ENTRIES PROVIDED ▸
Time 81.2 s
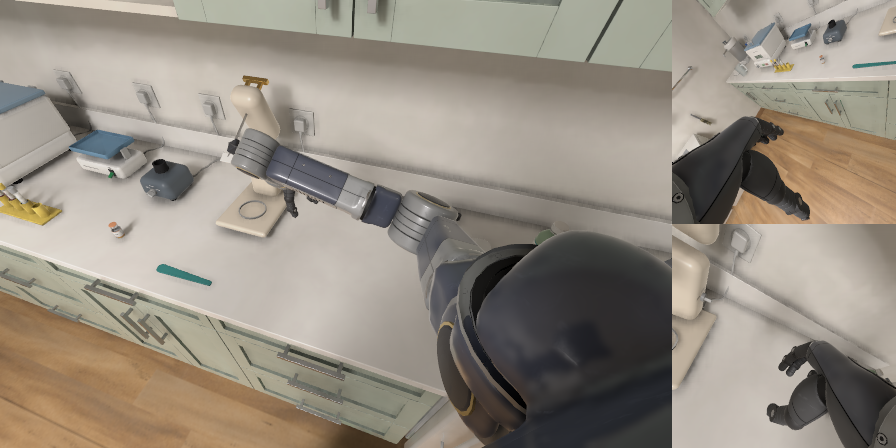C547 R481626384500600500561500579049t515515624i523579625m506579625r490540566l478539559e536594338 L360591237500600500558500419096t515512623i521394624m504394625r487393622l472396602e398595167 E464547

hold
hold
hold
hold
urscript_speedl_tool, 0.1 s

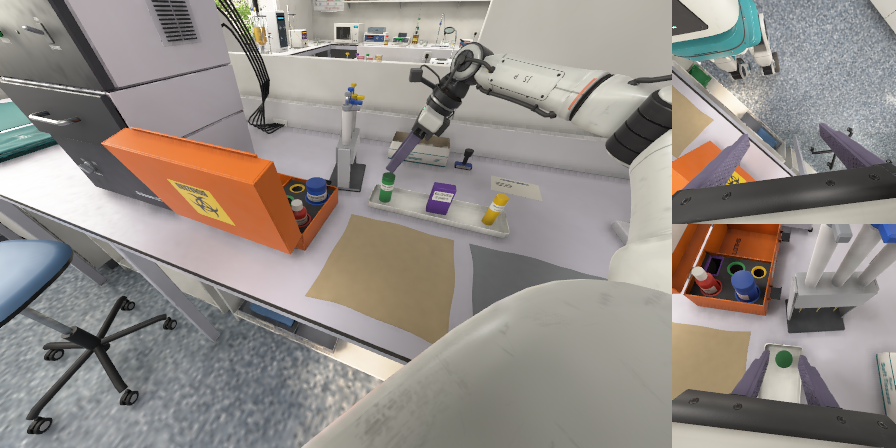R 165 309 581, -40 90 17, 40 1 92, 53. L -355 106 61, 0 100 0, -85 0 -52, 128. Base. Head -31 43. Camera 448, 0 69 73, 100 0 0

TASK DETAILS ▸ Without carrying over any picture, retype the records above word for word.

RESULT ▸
Time 81.2 s
C547 R481626384500600500561500579049t515515624i523579625m506579625r490540566l478539559e536594338 L360591237500600500558500419096t515512623i521394624m504394625r487393622l472396602e398595167 E464547

hold
hold
hold
hold
urscript_speedl_tool, 0.1 s

R 165 309 581, -40 90 17, 40 1 92, 53. L -355 106 61, 0 100 0, -85 0 -52, 128. Base. Head -31 43. Camera 448, 0 69 73, 100 0 0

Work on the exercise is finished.